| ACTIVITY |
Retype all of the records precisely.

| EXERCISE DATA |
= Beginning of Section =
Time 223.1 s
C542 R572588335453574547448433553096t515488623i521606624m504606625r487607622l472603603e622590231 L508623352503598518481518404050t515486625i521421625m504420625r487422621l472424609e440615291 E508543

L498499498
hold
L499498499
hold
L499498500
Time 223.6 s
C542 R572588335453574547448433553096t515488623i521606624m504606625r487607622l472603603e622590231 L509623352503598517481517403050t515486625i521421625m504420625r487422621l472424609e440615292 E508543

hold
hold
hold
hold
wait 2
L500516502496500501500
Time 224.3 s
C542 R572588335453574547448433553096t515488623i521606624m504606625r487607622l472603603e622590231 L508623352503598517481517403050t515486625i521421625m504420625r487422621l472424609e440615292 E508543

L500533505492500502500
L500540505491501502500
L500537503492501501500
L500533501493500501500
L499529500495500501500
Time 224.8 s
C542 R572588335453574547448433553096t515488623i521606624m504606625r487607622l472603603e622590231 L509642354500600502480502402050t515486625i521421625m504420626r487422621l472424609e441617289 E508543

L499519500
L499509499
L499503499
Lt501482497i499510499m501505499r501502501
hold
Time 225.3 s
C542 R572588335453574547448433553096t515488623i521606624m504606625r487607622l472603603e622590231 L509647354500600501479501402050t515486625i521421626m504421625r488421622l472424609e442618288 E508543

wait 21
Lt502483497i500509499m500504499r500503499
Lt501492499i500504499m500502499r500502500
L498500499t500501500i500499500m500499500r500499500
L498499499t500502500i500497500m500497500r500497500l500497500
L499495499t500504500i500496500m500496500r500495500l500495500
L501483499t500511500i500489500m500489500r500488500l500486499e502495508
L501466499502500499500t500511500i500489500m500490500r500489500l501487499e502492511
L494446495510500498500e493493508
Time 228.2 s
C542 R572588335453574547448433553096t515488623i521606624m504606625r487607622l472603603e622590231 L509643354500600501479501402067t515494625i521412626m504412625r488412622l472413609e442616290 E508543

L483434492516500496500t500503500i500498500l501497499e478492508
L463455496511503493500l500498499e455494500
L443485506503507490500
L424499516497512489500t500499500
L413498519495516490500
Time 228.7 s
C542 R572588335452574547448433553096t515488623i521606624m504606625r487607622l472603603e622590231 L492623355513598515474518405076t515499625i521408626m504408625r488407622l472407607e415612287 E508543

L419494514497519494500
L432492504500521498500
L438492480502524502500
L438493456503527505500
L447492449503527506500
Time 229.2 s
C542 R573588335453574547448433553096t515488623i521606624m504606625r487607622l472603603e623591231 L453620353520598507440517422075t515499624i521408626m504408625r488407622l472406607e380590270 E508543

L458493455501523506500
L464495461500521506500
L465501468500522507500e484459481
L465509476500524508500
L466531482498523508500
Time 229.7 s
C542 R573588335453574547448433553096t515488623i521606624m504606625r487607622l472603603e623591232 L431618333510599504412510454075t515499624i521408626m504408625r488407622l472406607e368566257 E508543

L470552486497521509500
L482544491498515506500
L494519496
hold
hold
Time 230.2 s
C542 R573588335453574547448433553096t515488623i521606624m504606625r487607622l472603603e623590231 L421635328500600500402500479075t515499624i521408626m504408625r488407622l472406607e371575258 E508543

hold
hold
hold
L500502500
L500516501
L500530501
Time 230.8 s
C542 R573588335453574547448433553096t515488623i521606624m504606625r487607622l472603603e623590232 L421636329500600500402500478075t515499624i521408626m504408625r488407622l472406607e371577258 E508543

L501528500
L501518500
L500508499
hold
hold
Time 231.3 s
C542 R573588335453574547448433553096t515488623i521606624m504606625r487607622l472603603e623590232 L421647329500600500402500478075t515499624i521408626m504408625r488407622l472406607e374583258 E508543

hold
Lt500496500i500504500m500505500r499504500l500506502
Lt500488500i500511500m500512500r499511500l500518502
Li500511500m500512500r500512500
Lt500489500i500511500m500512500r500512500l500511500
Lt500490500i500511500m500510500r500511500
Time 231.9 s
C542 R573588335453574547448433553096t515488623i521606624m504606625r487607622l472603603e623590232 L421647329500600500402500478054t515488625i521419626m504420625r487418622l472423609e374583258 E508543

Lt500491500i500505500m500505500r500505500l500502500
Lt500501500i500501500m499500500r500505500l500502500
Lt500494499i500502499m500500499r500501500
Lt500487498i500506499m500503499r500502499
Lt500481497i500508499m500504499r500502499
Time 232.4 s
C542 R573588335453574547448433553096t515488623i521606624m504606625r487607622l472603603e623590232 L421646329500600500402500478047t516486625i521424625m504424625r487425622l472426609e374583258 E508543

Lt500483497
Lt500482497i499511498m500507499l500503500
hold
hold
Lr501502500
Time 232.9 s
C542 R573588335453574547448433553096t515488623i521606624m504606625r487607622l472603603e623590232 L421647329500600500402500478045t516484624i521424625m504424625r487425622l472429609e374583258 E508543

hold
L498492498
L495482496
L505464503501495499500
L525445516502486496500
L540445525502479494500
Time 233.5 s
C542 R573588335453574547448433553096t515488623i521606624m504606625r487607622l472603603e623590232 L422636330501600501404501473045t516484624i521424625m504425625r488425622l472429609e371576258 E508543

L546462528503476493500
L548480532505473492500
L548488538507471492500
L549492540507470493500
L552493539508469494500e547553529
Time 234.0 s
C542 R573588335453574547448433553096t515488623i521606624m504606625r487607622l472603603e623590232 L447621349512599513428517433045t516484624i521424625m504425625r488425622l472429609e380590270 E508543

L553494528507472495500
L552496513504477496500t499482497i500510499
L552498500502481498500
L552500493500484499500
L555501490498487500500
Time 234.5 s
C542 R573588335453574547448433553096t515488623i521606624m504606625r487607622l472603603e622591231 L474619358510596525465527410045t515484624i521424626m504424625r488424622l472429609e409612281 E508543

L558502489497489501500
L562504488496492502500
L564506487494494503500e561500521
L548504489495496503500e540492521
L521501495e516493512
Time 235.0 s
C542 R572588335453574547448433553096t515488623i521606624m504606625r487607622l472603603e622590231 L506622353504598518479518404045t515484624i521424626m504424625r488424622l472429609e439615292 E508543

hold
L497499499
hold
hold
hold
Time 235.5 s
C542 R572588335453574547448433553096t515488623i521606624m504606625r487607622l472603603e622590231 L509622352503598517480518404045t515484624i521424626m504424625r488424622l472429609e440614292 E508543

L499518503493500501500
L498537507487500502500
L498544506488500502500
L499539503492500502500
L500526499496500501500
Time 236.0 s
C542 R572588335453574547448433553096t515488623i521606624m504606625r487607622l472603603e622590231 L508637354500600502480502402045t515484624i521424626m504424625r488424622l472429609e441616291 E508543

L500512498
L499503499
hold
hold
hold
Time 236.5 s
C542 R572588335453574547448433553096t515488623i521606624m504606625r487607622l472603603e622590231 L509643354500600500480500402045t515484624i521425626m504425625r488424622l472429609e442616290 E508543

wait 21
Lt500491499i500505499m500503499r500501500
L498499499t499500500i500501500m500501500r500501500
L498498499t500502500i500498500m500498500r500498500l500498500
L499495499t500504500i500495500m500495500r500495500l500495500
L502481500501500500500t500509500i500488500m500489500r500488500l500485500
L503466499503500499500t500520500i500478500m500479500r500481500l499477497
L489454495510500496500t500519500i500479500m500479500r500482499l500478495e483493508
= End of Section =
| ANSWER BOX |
Time 223.1 s
C542 R572588335453574547448433553096t515488623i521606624m504606625r487607622l472603603e622590231 L508623352503598518481518404050t515486625i521421625m504420625r487422621l472424609e440615291 E508543

L498499498
hold
L499498499
hold
L499498500
Time 223.6 s
C542 R572588335453574547448433553096t515488623i521606624m504606625r487607622l472603603e622590231 L509623352503598517481517403050t515486625i521421625m504420625r487422621l472424609e440615292 E508543

hold
hold
hold
hold
wait 2
L500516502496500501500
Time 224.3 s
C542 R572588335453574547448433553096t515488623i521606624m504606625r487607622l472603603e622590231 L508623352503598517481517403050t515486625i521421625m504420625r487422621l472424609e440615292 E508543

L500533505492500502500
L500540505491501502500
L500537503492501501500
L500533501493500501500
L499529500495500501500
Time 224.8 s
C542 R572588335453574547448433553096t515488623i521606624m504606625r487607622l472603603e622590231 L509642354500600502480502402050t515486625i521421625m504420626r487422621l472424609e441617289 E508543

L499519500
L499509499
L499503499
Lt501482497i499510499m501505499r501502501
hold
Time 225.3 s
C542 R572588335453574547448433553096t515488623i521606624m504606625r487607622l472603603e622590231 L509647354500600501479501402050t515486625i521421626m504421625r488421622l472424609e442618288 E508543

wait 21
Lt502483497i500509499m500504499r500503499
Lt501492499i500504499m500502499r500502500
L498500499t500501500i500499500m500499500r500499500
L498499499t500502500i500497500m500497500r500497500l500497500
L499495499t500504500i500496500m500496500r500495500l500495500
L501483499t500511500i500489500m500489500r500488500l500486499e502495508
L501466499502500499500t500511500i500489500m500490500r500489500l501487499e502492511
L494446495510500498500e493493508
Time 228.2 s
C542 R572588335453574547448433553096t515488623i521606624m504606625r487607622l472603603e622590231 L509643354500600501479501402067t515494625i521412626m504412625r488412622l472413609e442616290 E508543

L483434492516500496500t500503500i500498500l501497499e478492508
L463455496511503493500l500498499e455494500
L443485506503507490500
L424499516497512489500t500499500
L413498519495516490500
Time 228.7 s
C542 R572588335452574547448433553096t515488623i521606624m504606625r487607622l472603603e622590231 L492623355513598515474518405076t515499625i521408626m504408625r488407622l472407607e415612287 E508543

L419494514497519494500
L432492504500521498500
L438492480502524502500
L438493456503527505500
L447492449503527506500
Time 229.2 s
C542 R573588335453574547448433553096t515488623i521606624m504606625r487607622l472603603e623591231 L453620353520598507440517422075t515499624i521408626m504408625r488407622l472406607e380590270 E508543

L458493455501523506500
L464495461500521506500
L465501468500522507500e484459481
L465509476500524508500
L466531482498523508500
Time 229.7 s
C542 R573588335453574547448433553096t515488623i521606624m504606625r487607622l472603603e623591232 L431618333510599504412510454075t515499624i521408626m504408625r488407622l472406607e368566257 E508543

L470552486497521509500
L482544491498515506500
L494519496
hold
hold
Time 230.2 s
C542 R573588335453574547448433553096t515488623i521606624m504606625r487607622l472603603e623590231 L421635328500600500402500479075t515499624i521408626m504408625r488407622l472406607e371575258 E508543

hold
hold
hold
L500502500
L500516501
L500530501
Time 230.8 s
C542 R573588335453574547448433553096t515488623i521606624m504606625r487607622l472603603e623590232 L421636329500600500402500478075t515499624i521408626m504408625r488407622l472406607e371577258 E508543

L501528500
L501518500
L500508499
hold
hold
Time 231.3 s
C542 R573588335453574547448433553096t515488623i521606624m504606625r487607622l472603603e623590232 L421647329500600500402500478075t515499624i521408626m504408625r488407622l472406607e374583258 E508543

hold
Lt500496500i500504500m500505500r499504500l500506502
Lt500488500i500511500m500512500r499511500l500518502
Li500511500m500512500r500512500
Lt500489500i500511500m500512500r500512500l500511500
Lt500490500i500511500m500510500r500511500
Time 231.9 s
C542 R573588335453574547448433553096t515488623i521606624m504606625r487607622l472603603e623590232 L421647329500600500402500478054t515488625i521419626m504420625r487418622l472423609e374583258 E508543

Lt500491500i500505500m500505500r500505500l500502500
Lt500501500i500501500m499500500r500505500l500502500
Lt500494499i500502499m500500499r500501500
Lt500487498i500506499m500503499r500502499
Lt500481497i500508499m500504499r500502499
Time 232.4 s
C542 R573588335453574547448433553096t515488623i521606624m504606625r487607622l472603603e623590232 L421646329500600500402500478047t516486625i521424625m504424625r487425622l472426609e374583258 E508543

Lt500483497
Lt500482497i499511498m500507499l500503500
hold
hold
Lr501502500
Time 232.9 s
C542 R573588335453574547448433553096t515488623i521606624m504606625r487607622l472603603e623590232 L421647329500600500402500478045t516484624i521424625m504424625r487425622l472429609e374583258 E508543

hold
L498492498
L495482496
L505464503501495499500
L525445516502486496500
L540445525502479494500
Time 233.5 s
C542 R573588335453574547448433553096t515488623i521606624m504606625r487607622l472603603e623590232 L422636330501600501404501473045t516484624i521424625m504425625r488425622l472429609e371576258 E508543

L546462528503476493500
L548480532505473492500
L548488538507471492500
L549492540507470493500
L552493539508469494500e547553529
Time 234.0 s
C542 R573588335453574547448433553096t515488623i521606624m504606625r487607622l472603603e623590232 L447621349512599513428517433045t516484624i521424625m504425625r488425622l472429609e380590270 E508543

L553494528507472495500
L552496513504477496500t499482497i500510499
L552498500502481498500
L552500493500484499500
L555501490498487500500
Time 234.5 s
C542 R573588335453574547448433553096t515488623i521606624m504606625r487607622l472603603e622591231 L474619358510596525465527410045t515484624i521424626m504424625r488424622l472429609e409612281 E508543

L558502489497489501500
L562504488496492502500
L564506487494494503500e561500521
L548504489495496503500e540492521
L521501495e516493512
Time 235.0 s
C542 R572588335453574547448433553096t515488623i521606624m504606625r487607622l472603603e622590231 L506622353504598518479518404045t515484624i521424626m504424625r488424622l472429609e439615292 E508543

hold
L497499499
hold
hold
hold
Time 235.5 s
C542 R572588335453574547448433553096t515488623i521606624m504606625r487607622l472603603e622590231 L509622352503598517480518404045t515484624i521424626m504424625r488424622l472429609e440614292 E508543

L499518503493500501500
L498537507487500502500
L498544506488500502500
L499539503492500502500
L500526499496500501500
Time 236.0 s
C542 R572588335453574547448433553096t515488623i521606624m504606625r487607622l472603603e622590231 L508637354500600502480502402045t515484624i521424626m504424625r488424622l472429609e441616291 E508543

L500512498
L499503499
hold
hold
hold
Time 236.5 s
C542 R572588335453574547448433553096t515488623i521606624m504606625r487607622l472603603e622590231 L509643354500600500480500402045t515484624i521425626m504425625r488424622l472429609e442616290 E508543

wait 21
Lt500491499i500505499m500503499r500501500
L498499499t499500500i500501500m500501500r500501500
L498498499t500502500i500498500m500498500r500498500l500498500
L499495499t500504500i500495500m500495500r500495500l500495500
L502481500501500500500t500509500i500488500m500489500r500488500l500485500
L503466499503500499500t500520500i500478500m500479500r500481500l499477497
L489454495510500496500t500519500i500479500m500479500r500482499l500478495e483493508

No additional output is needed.